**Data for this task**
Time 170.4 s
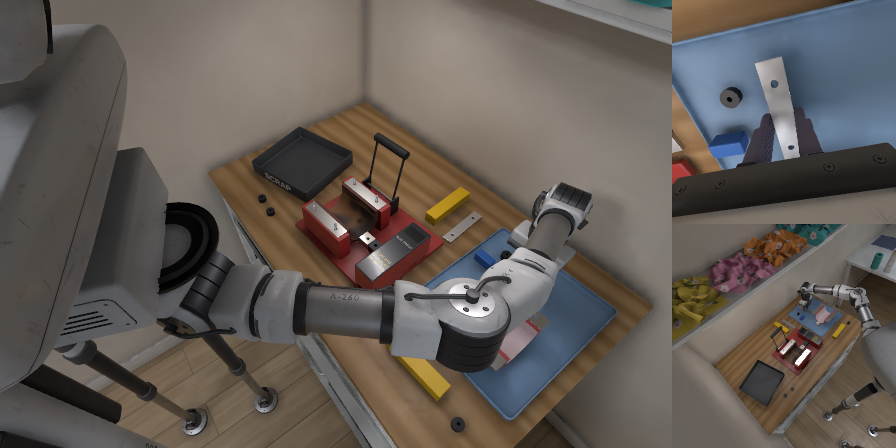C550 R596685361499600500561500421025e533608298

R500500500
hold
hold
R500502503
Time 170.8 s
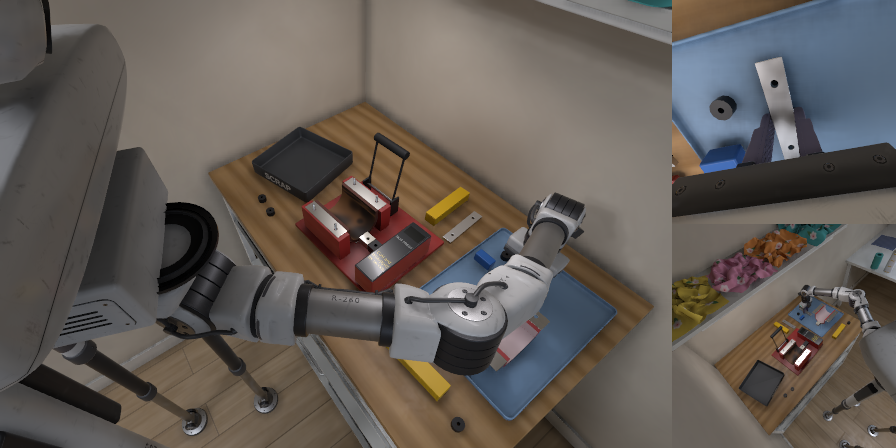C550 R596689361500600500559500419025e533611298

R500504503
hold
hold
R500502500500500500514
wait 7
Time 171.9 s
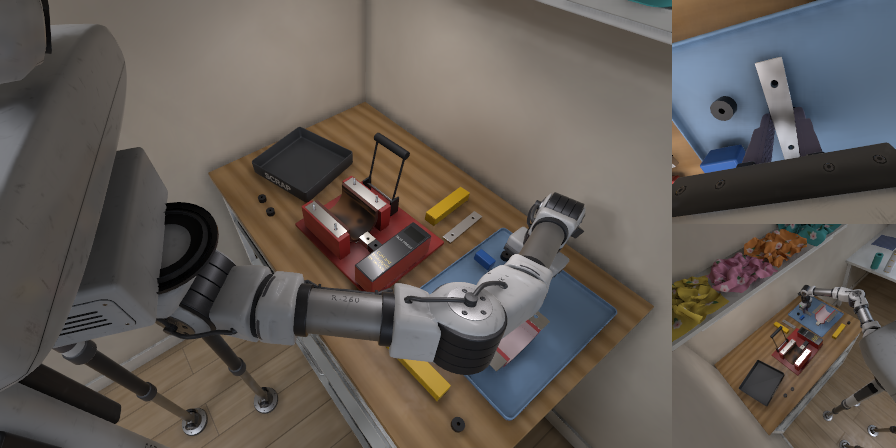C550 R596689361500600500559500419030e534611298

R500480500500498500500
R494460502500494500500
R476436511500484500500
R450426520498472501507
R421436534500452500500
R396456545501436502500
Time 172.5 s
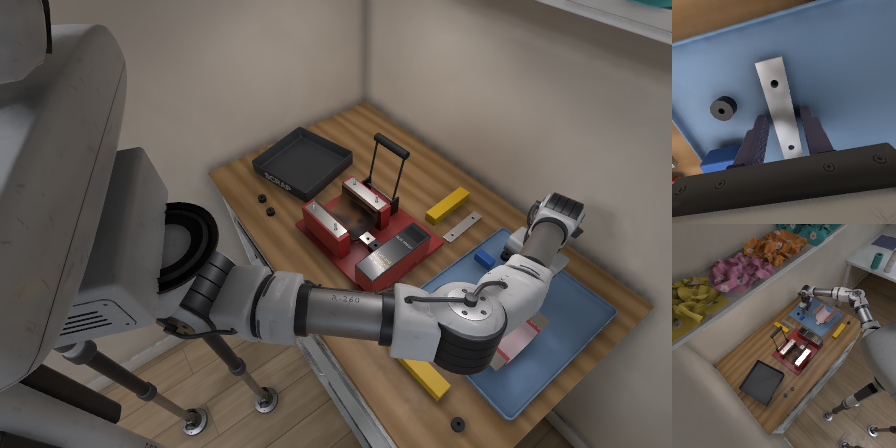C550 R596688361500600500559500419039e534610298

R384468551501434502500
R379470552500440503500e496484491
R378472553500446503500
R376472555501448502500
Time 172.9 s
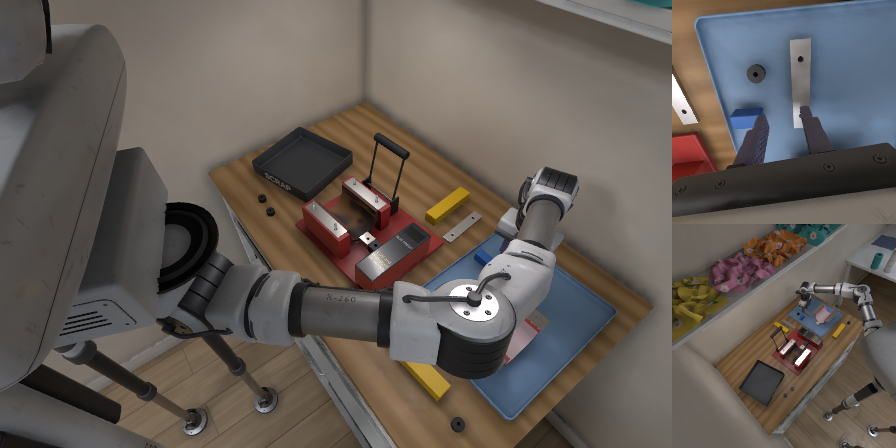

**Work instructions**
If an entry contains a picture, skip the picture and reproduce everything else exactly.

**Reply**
Time 170.4 s
C550 R596685361499600500561500421025e533608298

R500500500
hold
hold
R500502503
Time 170.8 s
C550 R596689361500600500559500419025e533611298

R500504503
hold
hold
R500502500500500500514
wait 7
Time 171.9 s
C550 R596689361500600500559500419030e534611298

R500480500500498500500
R494460502500494500500
R476436511500484500500
R450426520498472501507
R421436534500452500500
R396456545501436502500
Time 172.5 s
C550 R596688361500600500559500419039e534610298

R384468551501434502500
R379470552500440503500e496484491
R378472553500446503500
R376472555501448502500
Time 172.9 s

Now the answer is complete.